Серик с любопытством спросил:

– Дак у твоего хозяина есть же кот?

– Он в конюшню сам не ходит, а брать его хозяин не велит. Грит, припасы в подклети сторожить надобно, а меня, авось, крысы не съедят… А кабы и съедят – не велика потеря…

Серик с сожалением протянул:

– Не-е, брат, шибко уж дорогой это кот… Не деньгами, а памятью о прошлой жизни… Есть у тебя на примете котенок?

Глаза парнишки вспыхнули радостью, он торопливо закивал:

– Есть, есть котенок! У Збиньки, кожемякиного сына кошка аккурат весной окатилась. Последний котенок остался…

– Што просит?

– Да всего-то гривну… Да где ж мне ее взять?

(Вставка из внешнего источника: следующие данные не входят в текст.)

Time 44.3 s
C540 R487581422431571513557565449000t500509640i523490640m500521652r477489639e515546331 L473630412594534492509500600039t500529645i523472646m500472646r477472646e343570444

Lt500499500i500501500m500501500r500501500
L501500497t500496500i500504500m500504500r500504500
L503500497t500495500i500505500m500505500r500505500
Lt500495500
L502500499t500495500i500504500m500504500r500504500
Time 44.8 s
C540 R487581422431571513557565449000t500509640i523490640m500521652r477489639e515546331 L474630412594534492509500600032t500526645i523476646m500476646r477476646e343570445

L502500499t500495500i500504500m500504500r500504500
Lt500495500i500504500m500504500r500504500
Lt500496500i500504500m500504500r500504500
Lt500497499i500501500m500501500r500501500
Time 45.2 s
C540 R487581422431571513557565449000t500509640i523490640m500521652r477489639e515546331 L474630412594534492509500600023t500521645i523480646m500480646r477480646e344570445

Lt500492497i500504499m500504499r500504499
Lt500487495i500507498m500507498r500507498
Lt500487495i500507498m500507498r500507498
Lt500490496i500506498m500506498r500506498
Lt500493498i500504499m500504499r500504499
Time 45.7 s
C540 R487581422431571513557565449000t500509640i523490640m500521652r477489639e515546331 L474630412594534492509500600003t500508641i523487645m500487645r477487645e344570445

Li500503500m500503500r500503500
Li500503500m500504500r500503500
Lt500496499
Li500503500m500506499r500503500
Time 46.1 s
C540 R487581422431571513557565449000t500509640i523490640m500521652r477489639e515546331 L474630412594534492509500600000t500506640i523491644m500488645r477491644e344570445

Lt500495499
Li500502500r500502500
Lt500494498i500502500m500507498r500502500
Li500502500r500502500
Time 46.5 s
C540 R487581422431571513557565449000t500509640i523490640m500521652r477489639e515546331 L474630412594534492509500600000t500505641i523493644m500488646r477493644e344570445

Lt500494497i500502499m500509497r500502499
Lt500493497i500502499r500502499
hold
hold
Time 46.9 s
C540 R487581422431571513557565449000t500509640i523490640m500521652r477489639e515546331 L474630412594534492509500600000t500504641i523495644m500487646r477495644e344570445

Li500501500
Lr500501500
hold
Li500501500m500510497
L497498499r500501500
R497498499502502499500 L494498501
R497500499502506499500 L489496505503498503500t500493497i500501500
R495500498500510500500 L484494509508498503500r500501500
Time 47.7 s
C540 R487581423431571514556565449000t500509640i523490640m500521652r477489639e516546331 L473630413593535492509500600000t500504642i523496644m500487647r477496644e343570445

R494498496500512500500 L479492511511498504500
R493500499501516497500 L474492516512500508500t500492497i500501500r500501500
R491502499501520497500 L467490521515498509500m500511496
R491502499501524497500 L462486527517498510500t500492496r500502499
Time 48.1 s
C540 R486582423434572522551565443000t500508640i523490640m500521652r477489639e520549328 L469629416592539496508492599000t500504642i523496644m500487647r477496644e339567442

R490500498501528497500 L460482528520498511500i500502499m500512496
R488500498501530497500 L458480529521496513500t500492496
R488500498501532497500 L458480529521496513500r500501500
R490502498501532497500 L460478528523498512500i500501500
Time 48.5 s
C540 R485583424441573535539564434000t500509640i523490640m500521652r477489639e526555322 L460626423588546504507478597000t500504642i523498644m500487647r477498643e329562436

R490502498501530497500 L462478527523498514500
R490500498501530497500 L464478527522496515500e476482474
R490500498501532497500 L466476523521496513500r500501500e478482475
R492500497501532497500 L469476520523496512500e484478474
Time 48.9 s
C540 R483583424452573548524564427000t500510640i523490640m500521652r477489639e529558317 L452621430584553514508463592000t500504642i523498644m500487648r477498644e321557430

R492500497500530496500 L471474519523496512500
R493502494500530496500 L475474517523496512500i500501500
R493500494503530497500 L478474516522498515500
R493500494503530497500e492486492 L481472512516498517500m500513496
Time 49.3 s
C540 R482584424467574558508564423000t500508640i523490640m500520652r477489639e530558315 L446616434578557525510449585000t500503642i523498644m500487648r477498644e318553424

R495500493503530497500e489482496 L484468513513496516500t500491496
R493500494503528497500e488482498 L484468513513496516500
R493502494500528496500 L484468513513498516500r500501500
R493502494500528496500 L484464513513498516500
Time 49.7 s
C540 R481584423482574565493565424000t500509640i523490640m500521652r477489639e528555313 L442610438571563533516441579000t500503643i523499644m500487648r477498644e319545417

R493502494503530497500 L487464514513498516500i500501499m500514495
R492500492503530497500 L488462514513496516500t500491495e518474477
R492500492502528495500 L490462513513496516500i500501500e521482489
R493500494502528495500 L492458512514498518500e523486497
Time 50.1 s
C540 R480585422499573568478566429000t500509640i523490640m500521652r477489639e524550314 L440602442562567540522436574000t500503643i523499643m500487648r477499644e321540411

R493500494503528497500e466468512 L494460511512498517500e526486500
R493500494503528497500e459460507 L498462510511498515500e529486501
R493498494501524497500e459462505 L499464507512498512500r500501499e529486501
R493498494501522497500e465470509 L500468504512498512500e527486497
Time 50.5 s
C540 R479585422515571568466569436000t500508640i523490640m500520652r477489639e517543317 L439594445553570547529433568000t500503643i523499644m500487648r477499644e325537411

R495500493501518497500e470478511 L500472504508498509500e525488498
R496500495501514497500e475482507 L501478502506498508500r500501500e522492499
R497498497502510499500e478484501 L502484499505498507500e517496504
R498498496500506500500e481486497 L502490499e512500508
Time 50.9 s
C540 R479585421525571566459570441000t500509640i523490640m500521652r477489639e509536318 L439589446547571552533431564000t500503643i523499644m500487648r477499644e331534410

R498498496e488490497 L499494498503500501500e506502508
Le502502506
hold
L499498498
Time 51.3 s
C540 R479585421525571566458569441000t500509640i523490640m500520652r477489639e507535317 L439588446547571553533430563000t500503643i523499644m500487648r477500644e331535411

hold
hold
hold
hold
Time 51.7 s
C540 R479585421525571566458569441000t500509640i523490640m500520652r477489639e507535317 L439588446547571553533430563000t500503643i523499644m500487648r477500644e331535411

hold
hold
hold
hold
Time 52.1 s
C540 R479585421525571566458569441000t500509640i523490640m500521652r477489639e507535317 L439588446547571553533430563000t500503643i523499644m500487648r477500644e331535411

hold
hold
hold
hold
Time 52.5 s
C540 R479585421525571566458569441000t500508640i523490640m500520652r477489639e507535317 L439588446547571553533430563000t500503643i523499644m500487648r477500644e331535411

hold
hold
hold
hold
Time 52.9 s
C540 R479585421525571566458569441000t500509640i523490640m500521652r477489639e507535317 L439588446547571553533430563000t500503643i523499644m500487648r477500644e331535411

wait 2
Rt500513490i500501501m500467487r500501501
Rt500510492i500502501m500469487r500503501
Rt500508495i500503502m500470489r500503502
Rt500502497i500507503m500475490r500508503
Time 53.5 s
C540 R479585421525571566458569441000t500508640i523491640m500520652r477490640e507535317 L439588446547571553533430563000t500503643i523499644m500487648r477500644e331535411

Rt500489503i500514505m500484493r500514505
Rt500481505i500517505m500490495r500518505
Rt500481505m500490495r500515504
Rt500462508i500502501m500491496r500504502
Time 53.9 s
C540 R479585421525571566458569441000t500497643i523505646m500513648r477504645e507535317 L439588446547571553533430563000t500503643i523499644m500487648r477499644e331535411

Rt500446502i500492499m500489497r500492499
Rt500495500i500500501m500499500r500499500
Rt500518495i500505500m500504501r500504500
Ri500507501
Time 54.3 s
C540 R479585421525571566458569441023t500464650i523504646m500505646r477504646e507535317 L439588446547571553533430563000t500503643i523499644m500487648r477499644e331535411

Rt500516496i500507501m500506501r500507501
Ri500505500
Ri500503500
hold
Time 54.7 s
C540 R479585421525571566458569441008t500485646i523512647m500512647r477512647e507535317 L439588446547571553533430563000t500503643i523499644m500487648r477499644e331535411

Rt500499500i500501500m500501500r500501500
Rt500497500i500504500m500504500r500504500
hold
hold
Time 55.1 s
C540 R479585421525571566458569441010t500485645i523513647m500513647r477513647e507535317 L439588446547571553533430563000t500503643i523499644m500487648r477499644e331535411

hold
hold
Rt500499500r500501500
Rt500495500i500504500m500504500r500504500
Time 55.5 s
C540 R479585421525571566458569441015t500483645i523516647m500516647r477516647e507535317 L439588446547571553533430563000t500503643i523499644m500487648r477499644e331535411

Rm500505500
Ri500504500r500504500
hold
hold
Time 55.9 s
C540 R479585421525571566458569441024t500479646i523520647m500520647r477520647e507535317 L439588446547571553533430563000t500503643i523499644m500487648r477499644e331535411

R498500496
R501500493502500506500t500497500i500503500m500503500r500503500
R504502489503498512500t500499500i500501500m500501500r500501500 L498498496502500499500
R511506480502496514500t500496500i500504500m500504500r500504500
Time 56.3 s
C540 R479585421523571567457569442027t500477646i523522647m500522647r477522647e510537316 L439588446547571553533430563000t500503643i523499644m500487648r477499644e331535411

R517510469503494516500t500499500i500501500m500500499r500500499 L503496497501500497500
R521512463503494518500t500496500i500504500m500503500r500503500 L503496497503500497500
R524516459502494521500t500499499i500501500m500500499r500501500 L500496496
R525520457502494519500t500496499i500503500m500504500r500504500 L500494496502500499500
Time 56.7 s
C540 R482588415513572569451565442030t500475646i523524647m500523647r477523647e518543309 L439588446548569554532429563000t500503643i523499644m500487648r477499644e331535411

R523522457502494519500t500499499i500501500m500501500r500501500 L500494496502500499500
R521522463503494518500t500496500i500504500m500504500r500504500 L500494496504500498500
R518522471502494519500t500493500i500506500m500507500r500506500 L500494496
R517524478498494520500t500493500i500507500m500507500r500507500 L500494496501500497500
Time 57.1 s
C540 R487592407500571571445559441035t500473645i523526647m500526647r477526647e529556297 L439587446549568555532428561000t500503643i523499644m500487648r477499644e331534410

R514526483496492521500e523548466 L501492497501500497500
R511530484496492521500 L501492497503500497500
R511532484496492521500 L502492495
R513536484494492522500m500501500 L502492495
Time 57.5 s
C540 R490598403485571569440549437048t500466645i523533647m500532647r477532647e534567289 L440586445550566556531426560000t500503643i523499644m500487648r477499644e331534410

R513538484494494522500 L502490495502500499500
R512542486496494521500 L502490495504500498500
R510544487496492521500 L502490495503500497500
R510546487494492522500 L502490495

Серик порылся в кошеле, выудил гривну, наклонился в седле:

– Держи.

Схватив серебро, мальчишка торопливо протараторил:

– Ты погоди, не отъезжай, я щас. Тут купец проезжал, каких-то заморских котят вез, корзину позабыл, когда котят продал за большие деньги, сказывают…

Парнишка умчался, вскоре прибежал, неся перед собой невиданную корзину, сроду таких не плели на Руси. С крышкой, овальная, со специальными ремешками; чтобы можно было и на луку седла повесить, и на возу надежно уместить. Серик принял корзину, с любопытством заглянул внутрь. Дно выложено пышным лисьим мехом. Серик засмеялся, сказал:

– Эт што же, царские коты тут путешествовали?

– Истинно, царские! – закивал парнишка. – Я только издаля подсмотрел – сроду таких не видал!

Серик осторожно снял Мышату с плеча, посадил в корзину, дождался, пока кот обнюхался, огляделся в корзине, только после этого накрыл крышкой и затянул ременную петельку. Кот тревожно замяукал, а потому Серик не стал вешать корзину на луку, а поставил ее перед собой на седло. Тронув слегка шпорой конский бок, Серик мимоходом пожалел, что с ним нет копья, обломалось оно в теле бродника, путь предстоит неблизкий, черниговцы и раньше татьбой промышляли, а нынче, приняв латинянскую веру, поди, и вовсе распоясались? Но покупать копье нынче в Киеве явно не безопасно; донесут воеводе, что явился брат знаменитого Батуты, да еще оружие покупает – мигом в поруб посадит, доказывай потом, что ничего не умышлял. Кот, наконец, перестал орать, только тревожно зыркал горящими глазищами сквозь переплетения прутьев какого-то невиданного кустарника.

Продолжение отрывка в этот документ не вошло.